Second, RelOptInfo simplifies a large number of details of cross-Relational Expression optimization, and its search width is further reduced compared to Calcite, which organizes sets of equivalent paths by Relational Expression. In terms of the number of equivalent sets, the search width of PostgreSQL is about an order of magnitude lower than that of Calcite, which, of course, is exchanged for more optimization possibilities, as mentioned above.

Finally, PostgreSQL mixes a lot of business logic in the optimization phase, which not only improves the difficulty of code reading, but also speeds up the optimization efficiency. In the process of optimization, PostgreSQL will continuously do constant folding, PathKey de-duplication, Union leveling, subquery leveling. These operations will not be applied to memo.

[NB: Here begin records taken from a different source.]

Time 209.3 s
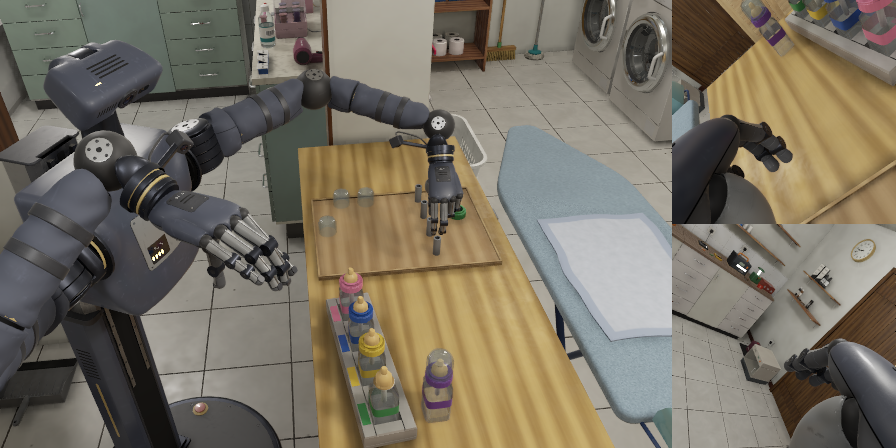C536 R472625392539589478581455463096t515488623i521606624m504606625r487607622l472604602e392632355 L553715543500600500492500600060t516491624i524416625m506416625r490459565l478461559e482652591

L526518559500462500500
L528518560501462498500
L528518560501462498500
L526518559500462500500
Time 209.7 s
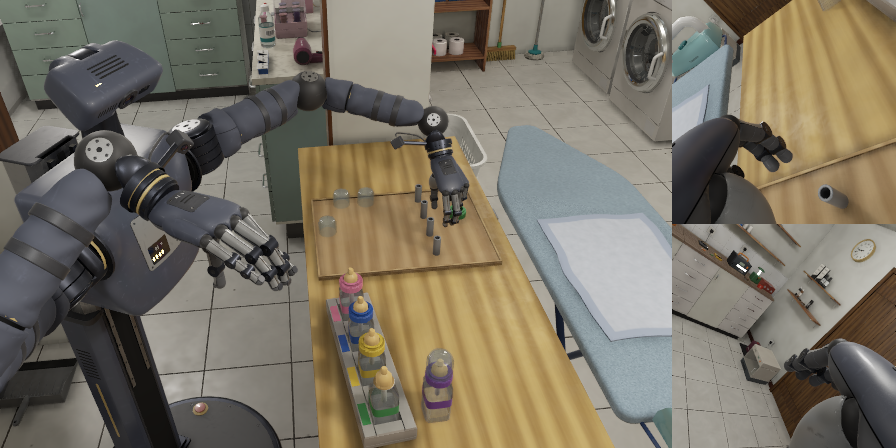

Compared with Calcite/Orca, PostgreSQL optimizes faster and is more suitable for transactional scenarios. However, I can't tell whether Calcite/Orca can also support transaction scenarios after a proper mix of pruning and optimization rules.

The above is all the content of the article "sample Analysis of PostgreSQL Optimizer". Thank you for reading! Hope to share the content to help you, more related knowledge, welcome to follow the industry information channel!

Welcome to subscribe "Shulou Technology Information " to get latest news, interesting things and hot topics in the IT industry, and controls the hottest and latest Internet news, technology news and IT industry trends.

*The comments in the above article only represent the author's personal views and do not represent the views and positions of this website. If you have more insights, please feel free to contribute and share.